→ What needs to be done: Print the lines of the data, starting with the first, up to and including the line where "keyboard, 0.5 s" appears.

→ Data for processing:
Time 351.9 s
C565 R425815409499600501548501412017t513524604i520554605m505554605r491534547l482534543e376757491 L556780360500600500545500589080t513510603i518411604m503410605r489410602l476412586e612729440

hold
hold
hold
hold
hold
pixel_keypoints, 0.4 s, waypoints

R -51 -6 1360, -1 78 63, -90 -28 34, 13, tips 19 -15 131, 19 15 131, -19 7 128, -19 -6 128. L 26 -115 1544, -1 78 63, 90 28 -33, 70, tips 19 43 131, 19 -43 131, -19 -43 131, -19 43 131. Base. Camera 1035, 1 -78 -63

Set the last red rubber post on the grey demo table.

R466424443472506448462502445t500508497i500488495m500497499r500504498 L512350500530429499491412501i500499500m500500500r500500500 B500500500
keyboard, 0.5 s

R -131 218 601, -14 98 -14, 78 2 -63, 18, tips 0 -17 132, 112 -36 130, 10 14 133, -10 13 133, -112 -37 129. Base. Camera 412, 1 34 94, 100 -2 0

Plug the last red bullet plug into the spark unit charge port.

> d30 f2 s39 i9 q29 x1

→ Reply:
Time 351.9 s
C565 R425815409499600501548501412017t513524604i520554605m505554605r491534547l482534543e376757491 L556780360500600500545500589080t513510603i518411604m503410605r489410602l476412586e612729440

hold
hold
hold
hold
hold
pixel_keypoints, 0.4 s, waypoints

R -51 -6 1360, -1 78 63, -90 -28 34, 13, tips 19 -15 131, 19 15 131, -19 7 128, -19 -6 128. L 26 -115 1544, -1 78 63, 90 28 -33, 70, tips 19 43 131, 19 -43 131, -19 -43 131, -19 43 131. Base. Camera 1035, 1 -78 -63

Set the last red rubber post on the grey demo table.

R466424443472506448462502445t500508497i500488495m500497499r500504498 L512350500530429499491412501i500499500m500500500r500500500 B500500500
keyboard, 0.5 s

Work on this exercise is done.